Mas então o corpo, a partir de certo momento, ganha um novo olhar sobre ele e, com isso, uma certa importância. Perceber isso é, de certa forma, libertador. E aponta Sebastián Silva como um realizador sensível e bonito. Um apontador de caminhos que faz o trajeto desembocar para outro lado e que, ao final, transforma o desfecho em um lugar de recomeço.

quarta-feira, 2 de outubro de 2013

O caminhar para trás de Agnès me faz andar para frente

Essa ideia de memória como uma simples bagagem ou lembrança de algo que já passou é pura bobagem. Se a memória é memória, é justamente porque ela está mais presente do que nunca. Que, se fosse esquecimento, aí sim seria fato passado e pronto. Mas não. Se é memória é porque acontece agora, nesse exato momento. É tradição. É retrato sempre visto. É algo que permanece e que, ainda sim, está em estado de modificação, como tudo que é vivo.

Memória é como Cinema. É encontrar um filme e assistir tudo de novo, com outra cabeça, e se relacionar com aquilo tudo novamente. E essa relação vai ser inevitavelmente nova, porque tudo é novo o tempo todo.

As praias de Agnès, um filme de Agnès Varda de 2009, o último dela até agora, foi primeiro dela que eu pude ver na minha vida. E quando eu vejo uma velhinha andando de costas, como eu pude ver nesse filme, eu me surpreendo pelo risco que ela ainda se põe. Não por simplesmente estar andando de costas e ser uma velhinha, mas por se colocar no lugar de quem ainda tem o que descobrir. Essa velhinha é a própria Agnès. E esse filme é a sua autobiografia. E ela anda como se ir à frente fosse voltar. Ou não: como se andar à frente e de costas fosse encontrar paisagens novas em lugares já conhecidos, parecendo sempre estar disposta a um novo acidente, uma nova revelação, um novo documento.

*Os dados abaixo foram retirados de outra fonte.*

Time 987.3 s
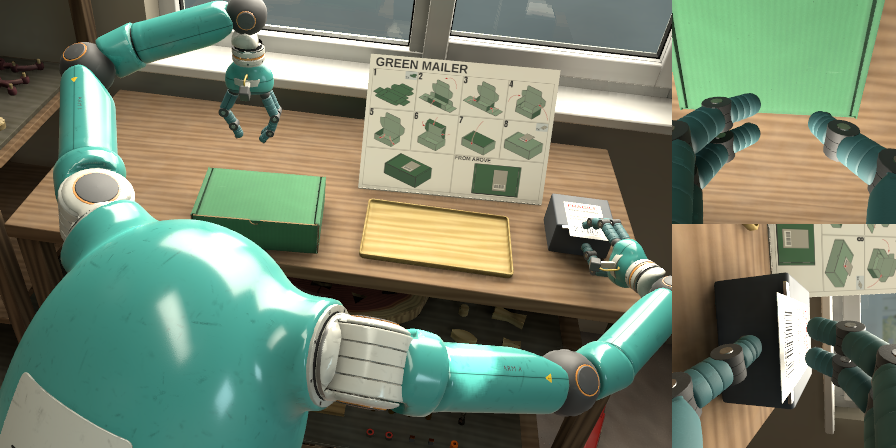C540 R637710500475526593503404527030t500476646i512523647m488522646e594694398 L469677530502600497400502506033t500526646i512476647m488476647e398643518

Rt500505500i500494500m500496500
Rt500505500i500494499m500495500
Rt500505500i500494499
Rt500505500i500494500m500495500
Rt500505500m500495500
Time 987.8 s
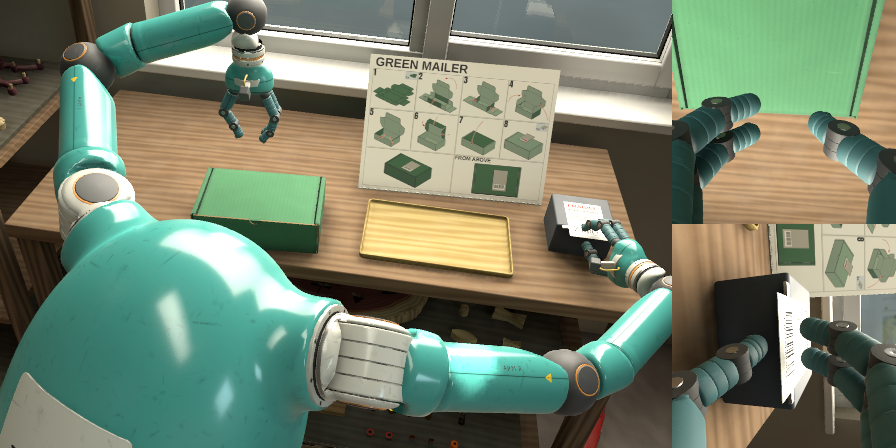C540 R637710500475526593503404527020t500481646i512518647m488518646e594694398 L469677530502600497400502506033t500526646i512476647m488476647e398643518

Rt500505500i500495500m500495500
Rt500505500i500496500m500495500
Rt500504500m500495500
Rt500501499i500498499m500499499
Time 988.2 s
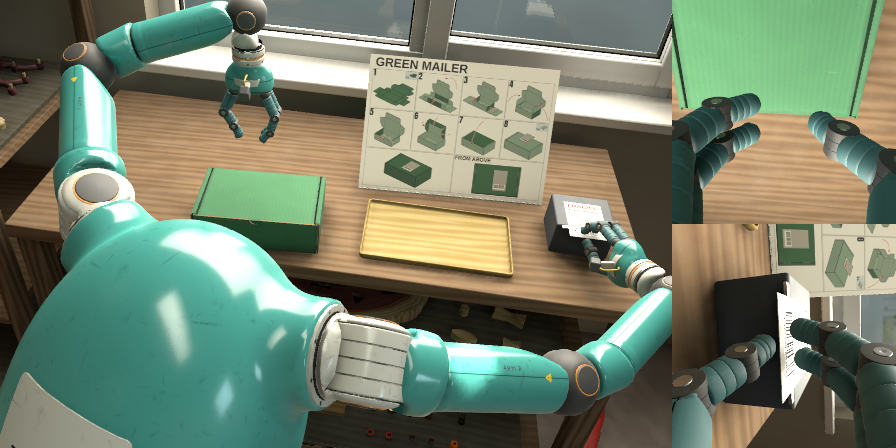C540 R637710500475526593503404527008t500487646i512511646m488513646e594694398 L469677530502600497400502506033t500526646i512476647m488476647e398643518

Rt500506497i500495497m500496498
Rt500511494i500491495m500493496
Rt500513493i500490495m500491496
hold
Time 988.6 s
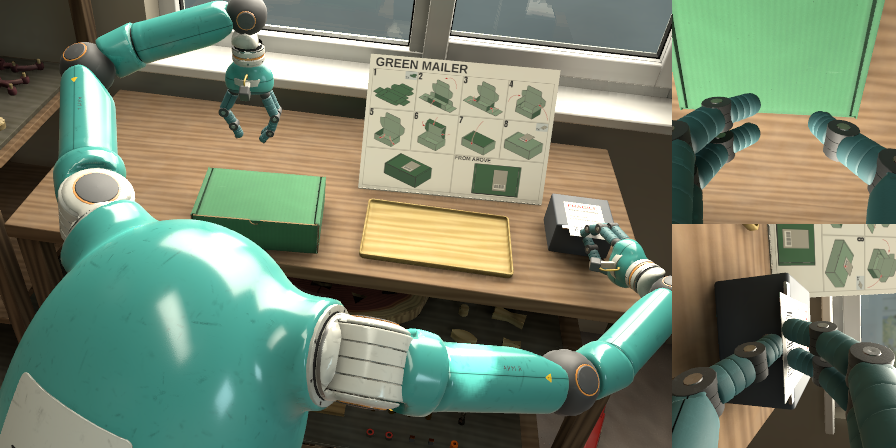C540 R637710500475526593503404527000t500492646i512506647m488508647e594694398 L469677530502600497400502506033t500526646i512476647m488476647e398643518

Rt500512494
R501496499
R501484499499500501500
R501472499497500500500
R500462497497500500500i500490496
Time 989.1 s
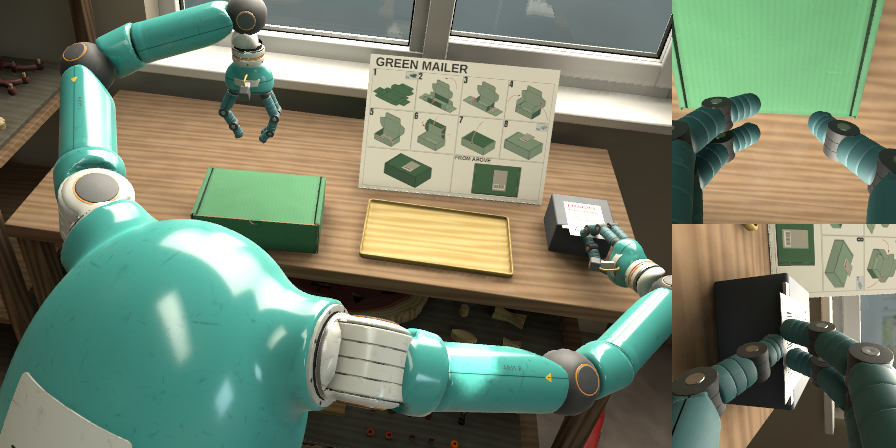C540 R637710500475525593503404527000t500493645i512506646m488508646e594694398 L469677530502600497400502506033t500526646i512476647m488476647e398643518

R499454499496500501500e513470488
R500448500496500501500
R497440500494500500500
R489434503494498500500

Sim, é claro que ela poderia andar da mesma maneira vida toda, na mesma direção e com os mesmos passos e, ainda sim, ela estaria andando de maneira nova. Os músculos mudam, os ossos mudam; o mundo muda e nós mudamos no mundo também. Mas há a possibilidade também de exercitar o olhar de outra maneira também nova. E assim surgem novos pontos de vista, uma nova investigação de movimento, uma outra possibilidade de criar, um cinema novo, uma nova Nouvelle Vague. Não que exista essa pretensão na artista. Eu não sei. Mas essa renovação não deixa de ser um acontecimento nessa revisão de tudo o que ela vive. 

Sim. Tudo pode estar renovado. Tudo vai ser renovado a partir desse momento. E assim ela me convida a lançar um novo olhar para o mundo. Um novo olhar sobre o mundo. Um novo olhar acerca do mundo. Um novo olhar no mundo. E eu aceito esse convite. E percebo esse mundo dela, que também é meu. E encontro o meu mundo, que também é dela. E experimento caminhar, conhecer, ter aulas magníficas de fotografia, de composição, de tudo. Divagar sobre as incertezas. Reconstituir o que a história ensina. Perceber a vida como algo possível. E perceber a arte como algo possível. Observar o tempo. Sentir saudades imensas de tudo aquilo que eu ando vivendo desde o dia em que eu nasci. E estar aberto a, assim como Agnès, ser sempre jovem. Porque sim, é possível. É simples. É como estar aberto a um encontro. Mas um encontro realmente. Esta é uma possibilidade muito boa para criar e para viver. É uma dica irreparável. E não há como conjugar se não for vivendo.